The world should have known him better
Mathematician who came here from Poland before WW II had spirit,
By Ralph A. Raimi
On Oct. 26, a mathematician named
Mark Kac (pronounced kotz)
died in California. He had been over
most of his career a
professor at Cornell University, but his ties with Rochester were
substantial. For one thing, Ithaca is
not far away; Kac came here
almost every year to give a talk to our mathematics department ---
a "Colloquium talk" as it is called.
Mathematicians, like other
scholars, visit each other's
institutions quite often to deliver professional lectures on their
latest researches, generally to an audience of a handful, since the
more abstruse recent results of science or mathematics are
generally incomprehensible to all but a few.
Kac was a master
lecturer, however, and drew audiences even from among the
uncomprehending, so great was the charm of his address.
Kac also was a close friend and
collaborator of John F.
Randolph, who was chairman of the U of R math department during the
1950s. They were co-authors of a widely
used calculus book, back
in their youth when Randolph worked at Cornell. Prof. Randolph,
now many years retired from the U of R, still teaches at RIT.
PART OF THE CHARM of Mark Kac was
in his style of speech,
which could be called Central European English at its best. He was
one of many scientists who came to America in the 1930s, a step
ahead of the gas ovens of Auschwitz; Kac was a Polish Jew. Others
of his generation are still living; they came from Hungary,
Romania, Lithuania, Austria and Poland as well as from Germany, and
those from the smaller countries with unknown languages, like
Hungarian and Polish, often developed formidable linguistic powers
in the course of their travels.
They could speak a broken version
of five or six languages,
most of them, and it was often said in my college days that the
language of scientific instruction was---at the University of
Michigan, anyway---Broken English.
There was a joke about the
grammar and lexicon of this curious language that every student had
to learn: "You must know that in
Broken English is call Broken
English English."
Kac was better than that. He spoke his five or six languages
beautifully. He never lost his Polish
accent---he rolled his Rs
mercilessly---but more important, he never lost that brio, that
sparkling juxtaposition of surprising phrases and constructions
that made his speech such a delight to anyone with an ounce of
poetry in his soul. How much of this
was due to his Polish and how
much to his own curious outlook on the world one cannot say.

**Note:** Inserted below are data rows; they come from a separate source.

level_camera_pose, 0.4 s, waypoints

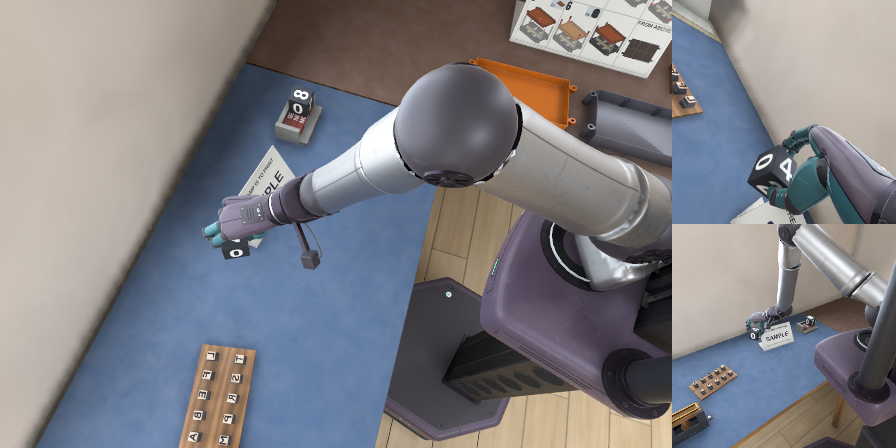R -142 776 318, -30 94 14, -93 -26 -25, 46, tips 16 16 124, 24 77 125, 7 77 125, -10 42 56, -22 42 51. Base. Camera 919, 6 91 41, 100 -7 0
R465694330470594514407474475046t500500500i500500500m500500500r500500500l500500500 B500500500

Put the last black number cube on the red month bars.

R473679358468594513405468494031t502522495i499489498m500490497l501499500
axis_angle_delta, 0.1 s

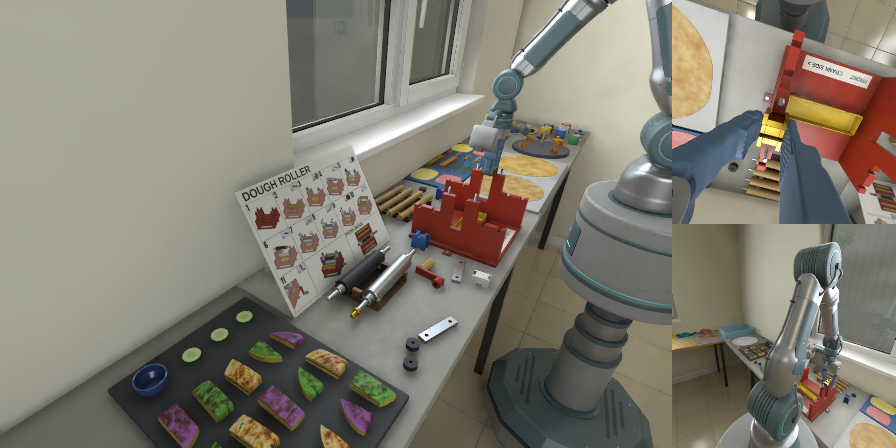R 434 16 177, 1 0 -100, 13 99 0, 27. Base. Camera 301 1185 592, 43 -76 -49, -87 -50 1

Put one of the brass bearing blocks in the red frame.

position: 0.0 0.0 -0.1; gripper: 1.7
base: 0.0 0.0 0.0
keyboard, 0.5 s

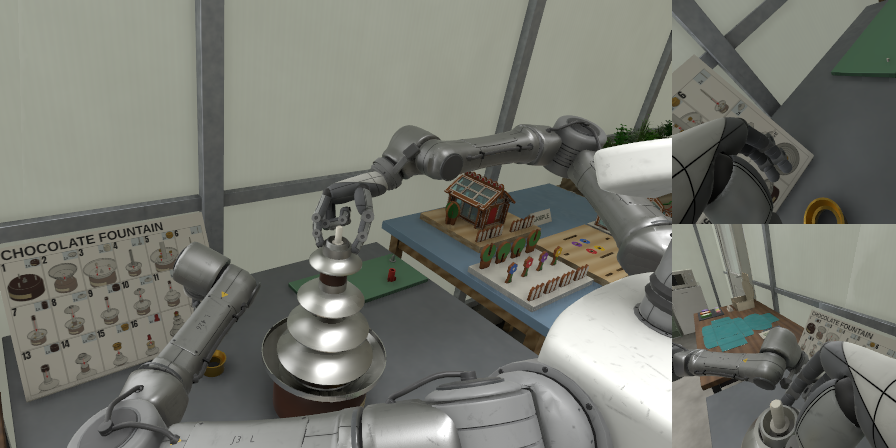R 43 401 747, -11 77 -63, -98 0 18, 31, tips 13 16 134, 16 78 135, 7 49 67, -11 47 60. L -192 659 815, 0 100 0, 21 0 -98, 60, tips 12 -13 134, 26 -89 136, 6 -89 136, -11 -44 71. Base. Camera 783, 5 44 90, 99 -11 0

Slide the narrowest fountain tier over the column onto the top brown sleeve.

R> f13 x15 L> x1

The mathematical view of the world
itself can generate this
love of paradox, as can be seen in the works of Lewis Carroll and
Augustus DeMorgan, two well-known mathematicians of the last
century. In some ways Mark Kac carried
on that tradition, although
generally within mathematics rather than in fantasies or
popularizations.
THE MATHEMATICAL work of Mark Kac is
of course indescribable
to the general public. Much of it had
to do with the theory of
probability, one of the most important (and most practical,
scientifically) of the 20th century developments in mathematics.
His personality showed itself in the often surprising, unexpected
connections he found between statements concerning probability and
statements that had at first sight no connection with probability.
His work was not only profound and elegant (words mathematicians
like to use in praise), but it was brilliant---just a bit shocking-
--like the rest of his speech and attitude.
The last time he visited Rochester
for a Colloquium talk was
more than five years ago. From that
occasion I can remember one
thing he said that illustrates his character, his wit, the health
and high spirit he always showed, and sometimes loaned, as it were,
to the rest of us.
It happened that a couple of weeks
earlier we had been visited
for a Colloquium talk by another mathematician (also a bit of a
wag), and I had been riding the elevator in the Ray Hylan building
of the U of R with that man. We were
going to the 11th floor and
by inattention I pushed the button for the 10th floor (where my
office is). Of course I pushed #11 too,
but I had to apologize to
my guest, saying that the elevator would now stop at the tenth
floor first, unnecessarily, now that I had pushed that button,
since on this particular elevator there was no way to reverse the
instruction.
The man said to me: "I see. This elevator has a good memory,
but no judgment."
I thought this was pretty funny, a
typical mathematician's
remark, and so, three weeks later, as I rode up the same elevator
with Mark Kac, I told him this story.
Kac smiled, thought a
moment, then said "Actually, you know, I'm not sure I would want to
ride in an elevator with judgment."
SUCH A REMARK does not resemble the
common picture of the
soulless scientist, the Dr. Strangelove willing to blow up the
world in pursuit of technological excellence.
Nor does it resemble
the image of the solemn expert testifying before a Congressional
committee, delivering crisp statements, safe, carefully hedged,
and drained of philosophy.
I wish there were a way to offer
the general public a better
picture of the real life of science. If
only the world at large
could have known Mark Kac as well as it knew (say) Clark Gable or
J. Edgar Hoover, this would have been a better place to live.
Ralph A. Raimi is professor of
mathematics and chairman of the
Department of Sociology at the University of Rochester.